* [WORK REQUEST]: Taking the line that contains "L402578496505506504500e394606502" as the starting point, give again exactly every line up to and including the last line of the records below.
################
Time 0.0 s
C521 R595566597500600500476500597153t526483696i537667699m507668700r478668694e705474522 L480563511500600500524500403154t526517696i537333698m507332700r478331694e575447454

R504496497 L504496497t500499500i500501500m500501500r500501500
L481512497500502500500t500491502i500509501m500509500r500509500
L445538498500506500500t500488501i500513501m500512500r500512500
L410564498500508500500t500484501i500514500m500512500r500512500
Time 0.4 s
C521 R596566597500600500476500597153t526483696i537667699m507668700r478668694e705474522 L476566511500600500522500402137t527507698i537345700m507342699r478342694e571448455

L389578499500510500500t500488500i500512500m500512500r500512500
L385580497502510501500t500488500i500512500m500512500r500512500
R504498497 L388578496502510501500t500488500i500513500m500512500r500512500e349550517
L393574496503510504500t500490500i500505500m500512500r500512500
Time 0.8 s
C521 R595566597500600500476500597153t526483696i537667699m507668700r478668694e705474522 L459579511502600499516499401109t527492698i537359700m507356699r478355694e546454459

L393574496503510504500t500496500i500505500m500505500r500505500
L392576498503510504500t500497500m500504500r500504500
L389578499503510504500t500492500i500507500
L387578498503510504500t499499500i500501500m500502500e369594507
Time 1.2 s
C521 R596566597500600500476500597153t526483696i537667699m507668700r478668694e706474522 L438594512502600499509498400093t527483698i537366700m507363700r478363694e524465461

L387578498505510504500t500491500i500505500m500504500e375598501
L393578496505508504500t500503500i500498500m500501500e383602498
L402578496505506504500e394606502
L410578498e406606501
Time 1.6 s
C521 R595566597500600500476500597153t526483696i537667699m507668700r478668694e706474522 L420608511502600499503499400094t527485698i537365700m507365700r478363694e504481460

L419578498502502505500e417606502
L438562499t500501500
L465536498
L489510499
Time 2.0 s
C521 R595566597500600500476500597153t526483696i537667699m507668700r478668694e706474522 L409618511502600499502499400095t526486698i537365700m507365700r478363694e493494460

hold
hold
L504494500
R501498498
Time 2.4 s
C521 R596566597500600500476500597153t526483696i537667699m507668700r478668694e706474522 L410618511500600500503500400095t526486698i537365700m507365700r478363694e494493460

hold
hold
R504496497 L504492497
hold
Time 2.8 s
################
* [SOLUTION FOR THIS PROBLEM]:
L402578496505506504500e394606502
L410578498e406606501
Time 1.6 s
C521 R595566597500600500476500597153t526483696i537667699m507668700r478668694e706474522 L420608511502600499503499400094t527485698i537365700m507365700r478363694e504481460

L419578498502502505500e417606502
L438562499t500501500
L465536498
L489510499
Time 2.0 s
C521 R595566597500600500476500597153t526483696i537667699m507668700r478668694e706474522 L409618511502600499502499400095t526486698i537365700m507365700r478363694e493494460

hold
hold
L504494500
R501498498
Time 2.4 s
C521 R596566597500600500476500597153t526483696i537667699m507668700r478668694e706474522 L410618511500600500503500400095t526486698i537365700m507365700r478363694e494493460

hold
hold
R504496497 L504492497
hold
Time 2.8 s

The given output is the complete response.